Le gouvernement bangladais a dit, il y a quelques mois, que les opérations de relogement se feront sur la base du volontariat, ou que des candidats à ce nouvel exil pourraient être tirés au sort. " Ce ne sera pas un camp de concentration ", s'est défendu devant l'agence de presse Reuters H. T.  Imam, conseiller de la première ministre bangladaise, Sheikh -Hasina. Il a cependant précisé que les réfugiés seraient soumis à un certain nombre de " restrictions ", laissant entendre que, précisément, les Rohingya seraient virtuellement prisonniers.
Le Haut-Commissariat des Nations unies pour les réfugiés a récemment fait passer un message assez clair : " Nous insistons sur le fait que tout plan de relogement impliquant les réfugiés doit se faire à la condition que ces derniers l'aient approuvé. "
La situation des centaines de milliers de réfugiés rohingya au Bangladesh – dont 700 000  arrivés depuis le terrible épisode de répression de l'été 2017 – est devenue si problématique que le gouvernement de Dacca cherche à décongestionner les camps. Celui de -Kutupalong-Balukhali, situé près de la ville de Cox's Bazar, sur la langue de terre qui court le long de la rivière Naf séparant Birmanie et Bangladesh, est désormais considéré comme le plus grand camp de réfugiés au monde.
" Les uns sur les autres "Le directeur pour les réfugiés d'HRW, Bill Frelick, a mis en garde, lundi à Bangkok, qu'avec " tous ces gens vivant les uns sur les autres, et compte tenu du fait que cela va durer des jours et des jours, toutes les conditions sont réunies pour la propagation de maladies contagieuses, de dysfonctionnements sociaux et de violences conjugales ".

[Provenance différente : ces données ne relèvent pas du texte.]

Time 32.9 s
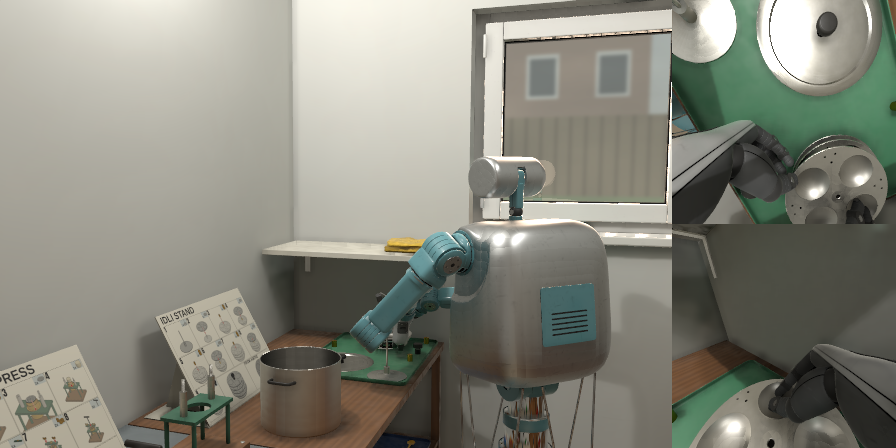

L'espace moyen dont disposent les réfugiés dans les camps du Bangladesh est évalué à 10,7  mètres carrés par personne, alors que l'espace considéré comme vivable est de 45  mètres carrés, soulignent les ONG et les agences de l'ONU. Ces conditions de vie peuvent effectivement faire craindre des explosions de violence : Radio Free Asia (RFA) rapporte que 22  personnes ont été tuées dans les camps depuis un an. " Avec 4 000 policiers seulement, les autorités ne peuvent assurer la sécurité des camps situés dans les sous-districts d'Ukhia et de Teknaf ", là où sont installés la majorité des camps, a précisé RFA. " C'est vraiment très difficile de maintenir l'ordre dans une population d'un million de personnes sans emploi ", a remarqué un inspecteur de police.
Les pluies de la mousson font craindre que les précaires constructions des réfugiés, bâties à leur arrivée sur des collines naguère boisées, pourraient s'effondrer en raison des glissements de terrain. Pour l'instant, la catastrophe a été évitée, même si rien ne garantit que de tels désastres ne se produiront pas dans les prochaines semaines.
Les Rohingya ne veulent pas rentrer en Birmanie, qu'ils ont quittée sous la menace des soldats, laissant derrière eux leurs villages incendiés, et où la plupart d'entre eux se voient refuser la citoyenneté. Le gouvernement du Myanmar, de son côté, souligne qu'il lui faut s'assurer qu'aucun " terroriste " de la guérilla de l'Armée du salut des Rohingya de l'Arakan (ARSA), dont les attaques contre les forces de sécurité avaient initialement provoqué la répression, ne puisse s'infiltrer dans le flot des rapatriés. Les opérations de " vérification d'identité " devraient durer des mois.